First, improving data quality presents an immediate opportunity to free up cash and people for longer-term investments. Companies waste enormous amounts of money, most of it hidden, dealing with bad data. While estimates vary enormously, take 20 percent of revenue or 50 percent of day-in, day-out costs as a starting point. Companies that make diligent efforts to improve data can reduce such costs by up to 80 percent.

Continuing in this vein, leaders and managers can better run their companies and departments when they have data they can trust. Managing a company or department is difficult under the best of circumstances and, quite frankly, I don’t know how many executives do it today without trustworthy, complete, and comprehensive data.

I suspect that such savings are available to government agencies, nonprofits, scientific communities, and others but I’ve had less experience with them. Similarly, better data keeps us safer, advances equality, leads to better health care at lower cost, and on and on.

Second, bad data stands in the way of building a better future in data. Just as dirty fuel slows, even grounds, a supersonic jet, bad data stymies its full use and thereby prevents companies from gaining a competitive advantage. The disruption Uber brought to the taxi business, simply by connecting two pieces of data (“I’m looking for a ride” and “I’m looking for a fare”), should serve as a loud, clear message that data sparks whole new businesses. But many organizations find it difficult, even impossible, to take the right steps to improve data quality. One of the biggest obstacles is a persistent belief that responsibility for quality should reside with the tech department–”If it’s in the computer, it must be IT’s responsibility.” Misconceptions like this one make a company unfit for good data.

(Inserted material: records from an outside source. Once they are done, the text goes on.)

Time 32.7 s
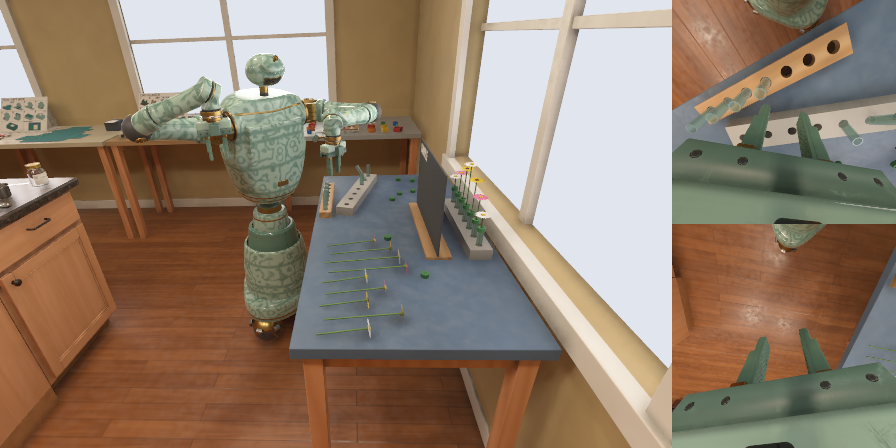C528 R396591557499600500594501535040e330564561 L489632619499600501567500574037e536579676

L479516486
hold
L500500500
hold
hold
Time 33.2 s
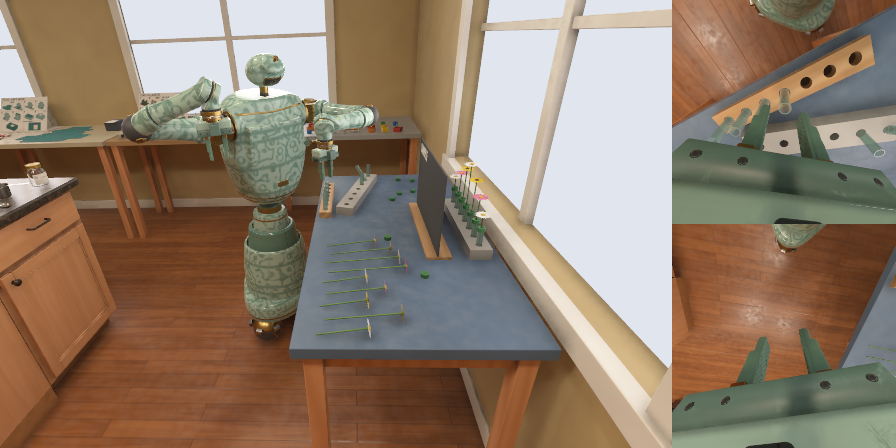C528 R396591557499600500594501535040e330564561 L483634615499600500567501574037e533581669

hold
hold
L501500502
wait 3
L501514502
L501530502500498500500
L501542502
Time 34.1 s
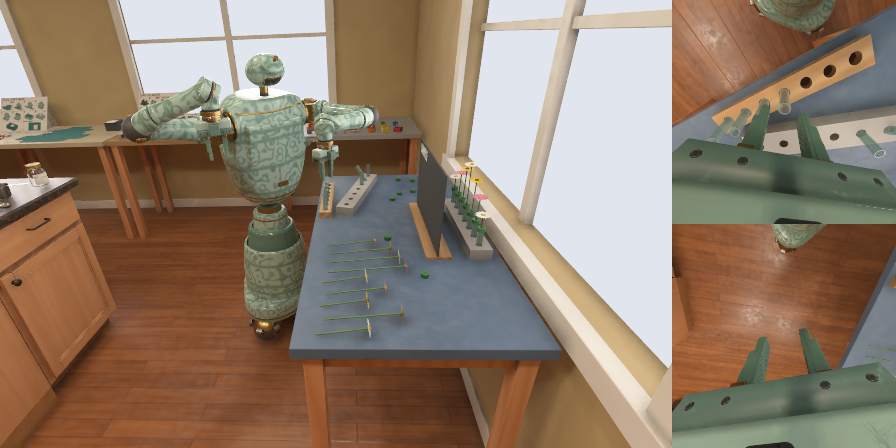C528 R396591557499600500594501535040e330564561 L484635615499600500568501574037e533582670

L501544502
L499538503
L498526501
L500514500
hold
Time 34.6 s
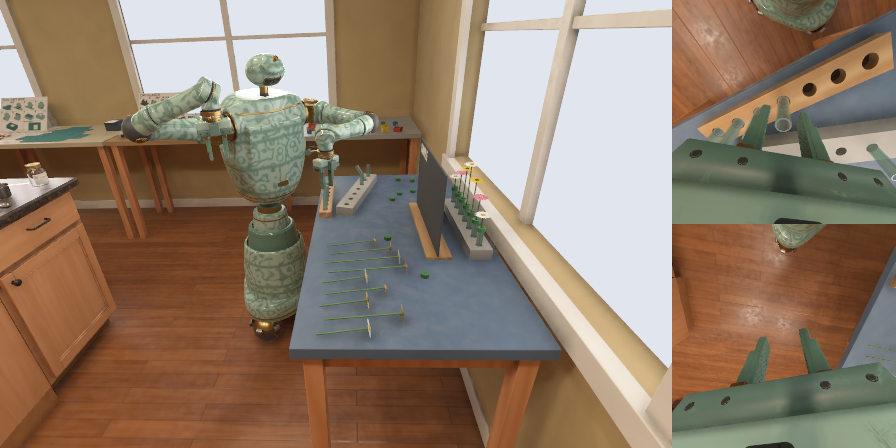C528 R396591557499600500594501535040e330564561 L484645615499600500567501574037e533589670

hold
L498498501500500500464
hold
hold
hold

Companies must first address data quality if they are to find their futures. Hence, my title, Getting In Front on Data.

I help companies become fit for data by getting the right people, structures, and cultures in place. More specifically, I help leaders and provocateurs (a term I’ll explore more fully below) see the benefits, gain experience, and build the capabilities they need. Those experiences formed the basis of an article, “Data’s Credibility Problem,” that I wrote for Harvard Business Review in 2013. This book expands on that piece, resynthesizing my ideas and pulling together my work with clients (including some truly transformative successes and more than a few failures) over the past 30 years.

Improving data quality means getting in front on the issues that cause bad data. I hope that sounds obvious—this approach is my second motivation for my title. Obvious as it may appear, too many companies haven’t done what it takes to make it happen. This is too bad. After all, eliminating a single root cause may prevent tens of thousands of errors. Get the right people in the right roles and this happens quickly!

I’ve written this book with three specific audiences in mind:

  • Senior executives. I hope to turn them on to data quality, guide them on building needed organizational capabilities, and help them understand the specific actions they can take. There are enormous gains to be had, but these gains have to be seized!
  • Those charged with leading the data quality effort. My goal is to help these leaders orient their efforts more incisively.
  • Anyone who touches data in his or her job. That is just about everyone. After all, get the data you need and all goes well. Don’t get what you need and the job is far tougher! We have to make corrections, look for other sources, and sometimes even guess. In this respect, data quality is personal. We should all treat it as such!

Frankly, most of us are way too tolerant of bad data. This may be the most important reason that a solvable problem persists. It is time to demand better, to step up to our roles as data customers, clarify what we need most, and take steps to get it. It is also time to recognize that the data we create impacts the next person in line – our customers. We need to do a better job for them as well.

Thus, these roles as data customers and data creators, which we all play every day, are essential. I hope a light bulb goes off and we say to ourselves, “Yes of course I’m a data customer and yes of course I am a data creator!”

While these roles are at once obvious, they are also revolutionary. Getting started is a challenge, requiring provocateurs, who provoke the organization to get in front on data. My fondest hope is that this book unleashes the provocateur in all of us.

But of course, it is not enough that a few people get it. These roles must be driven across the entire work team, department, and company. That takes leaders, data quality teams, embedded data managers, people I call data maestros, with broad and deep expertise, and a specialist chief data architect. It also requires outstanding tech support.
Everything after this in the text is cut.